Abortion is similar the fifth amendment- the freedom not speaking. And being able to have children is like the first amendment the freedom to speak- form groups, have religion.
Is there any greater religion than of family?
But my point is humans are under populated, rather than over populated. And also
talking about women.
So if we thought human should have global population of 20 billion by 2100 AD- we don’t have to get such higher population {that not the idea]- but it would better, if we could get to such a population. Or we willing to allow there to be 20 billion people by 2100 AD.

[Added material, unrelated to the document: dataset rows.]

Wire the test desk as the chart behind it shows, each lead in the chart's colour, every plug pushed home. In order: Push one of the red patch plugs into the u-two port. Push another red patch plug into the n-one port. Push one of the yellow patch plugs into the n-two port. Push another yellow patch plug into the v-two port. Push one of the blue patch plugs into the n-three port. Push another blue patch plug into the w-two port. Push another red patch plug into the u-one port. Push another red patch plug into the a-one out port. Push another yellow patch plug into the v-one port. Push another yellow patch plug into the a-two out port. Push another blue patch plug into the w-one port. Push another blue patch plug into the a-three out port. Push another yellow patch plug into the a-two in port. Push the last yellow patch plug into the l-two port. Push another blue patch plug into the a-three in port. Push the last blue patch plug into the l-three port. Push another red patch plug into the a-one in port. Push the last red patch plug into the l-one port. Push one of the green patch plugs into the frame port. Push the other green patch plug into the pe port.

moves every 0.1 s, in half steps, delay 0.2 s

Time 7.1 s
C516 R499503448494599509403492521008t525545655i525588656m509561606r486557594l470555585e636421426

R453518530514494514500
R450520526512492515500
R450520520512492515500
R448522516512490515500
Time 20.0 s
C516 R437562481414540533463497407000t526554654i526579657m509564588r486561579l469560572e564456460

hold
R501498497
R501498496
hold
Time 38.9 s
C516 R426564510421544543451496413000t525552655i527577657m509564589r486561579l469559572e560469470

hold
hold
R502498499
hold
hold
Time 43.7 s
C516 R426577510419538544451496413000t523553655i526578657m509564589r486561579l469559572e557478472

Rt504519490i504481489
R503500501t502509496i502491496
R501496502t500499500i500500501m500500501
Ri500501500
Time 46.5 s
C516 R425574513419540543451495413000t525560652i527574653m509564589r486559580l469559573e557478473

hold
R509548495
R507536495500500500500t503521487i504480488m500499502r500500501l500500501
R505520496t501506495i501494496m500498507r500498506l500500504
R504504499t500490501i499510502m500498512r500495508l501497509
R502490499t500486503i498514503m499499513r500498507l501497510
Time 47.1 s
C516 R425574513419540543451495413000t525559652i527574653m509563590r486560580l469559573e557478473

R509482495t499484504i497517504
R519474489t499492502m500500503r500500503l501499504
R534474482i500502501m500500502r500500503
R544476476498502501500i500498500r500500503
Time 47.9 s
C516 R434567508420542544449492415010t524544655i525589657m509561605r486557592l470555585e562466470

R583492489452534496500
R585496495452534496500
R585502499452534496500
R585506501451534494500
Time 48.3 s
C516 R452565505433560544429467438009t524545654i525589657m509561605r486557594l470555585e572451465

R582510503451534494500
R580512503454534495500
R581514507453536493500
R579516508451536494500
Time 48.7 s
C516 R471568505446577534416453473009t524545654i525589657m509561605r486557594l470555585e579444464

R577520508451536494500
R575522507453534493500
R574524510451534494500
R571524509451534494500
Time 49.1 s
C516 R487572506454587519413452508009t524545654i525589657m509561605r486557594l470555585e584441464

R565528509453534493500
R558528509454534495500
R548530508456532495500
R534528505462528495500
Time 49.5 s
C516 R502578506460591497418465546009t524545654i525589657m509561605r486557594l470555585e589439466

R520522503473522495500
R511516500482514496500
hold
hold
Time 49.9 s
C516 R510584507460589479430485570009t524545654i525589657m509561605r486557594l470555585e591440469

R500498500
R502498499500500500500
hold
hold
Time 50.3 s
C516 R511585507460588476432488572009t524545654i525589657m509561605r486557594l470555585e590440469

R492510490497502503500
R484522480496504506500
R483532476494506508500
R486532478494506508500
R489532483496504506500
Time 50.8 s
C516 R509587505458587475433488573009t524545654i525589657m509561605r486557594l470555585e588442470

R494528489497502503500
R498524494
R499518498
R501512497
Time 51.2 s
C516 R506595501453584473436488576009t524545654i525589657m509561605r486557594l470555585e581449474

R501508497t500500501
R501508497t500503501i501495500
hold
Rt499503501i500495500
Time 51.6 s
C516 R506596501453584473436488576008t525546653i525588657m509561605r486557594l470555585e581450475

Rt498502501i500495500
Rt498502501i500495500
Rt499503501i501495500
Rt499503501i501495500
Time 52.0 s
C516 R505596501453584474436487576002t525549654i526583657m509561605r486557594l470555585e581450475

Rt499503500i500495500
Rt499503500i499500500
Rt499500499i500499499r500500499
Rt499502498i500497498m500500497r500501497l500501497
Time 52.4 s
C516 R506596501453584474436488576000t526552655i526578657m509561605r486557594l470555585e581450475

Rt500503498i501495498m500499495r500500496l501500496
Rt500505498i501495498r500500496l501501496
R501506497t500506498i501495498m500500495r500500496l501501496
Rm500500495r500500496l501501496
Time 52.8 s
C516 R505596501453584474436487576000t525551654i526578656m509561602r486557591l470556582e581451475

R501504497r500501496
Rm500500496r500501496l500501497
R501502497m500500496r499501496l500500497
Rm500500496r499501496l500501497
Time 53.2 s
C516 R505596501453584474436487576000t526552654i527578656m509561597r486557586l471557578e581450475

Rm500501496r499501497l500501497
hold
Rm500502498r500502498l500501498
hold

If that was the case, we would want higher CO2 levels- as higher CO2 allow more food to be
produced with less land area used.
But there is lots of things we would want to do, rather than having fixation on controlling what women do.
One of the authors is from the “University of East Anglia”! Need I say more?
IIRC, Exeter Uni once boasted more people on the IPCC than any other university in the world
It swills from the very dregs of the climate funding trough.
Its very existence relies on it.
Net Zero is a fantasy. PERIOD. End of conversation.
Good Lord! What can one say? It’s all been in vain.
Unless people stop worshipping at the gaia altar there’s no way to get away from this level of widespread rampant idiocy.
Well they better lead by example stop their personal carbon emissions completely 100%
FOTFLMAO Yeah, I’ll bet they’re buying millions in carbon credits if they’re doing anything. Oh, and good luck vetting the carbon credit industry.
Another trap. Less natural gas means less synthetic N fertiliser means less food means more starvation.
These people have taken on sub-human thoughts when they push for actions to mass kill other people. Truly demented. Geoff So
We’re doomed.
Yep, this is their best and brightest minds. It’s sad.
So, this is how you save face. If only we had listened to them.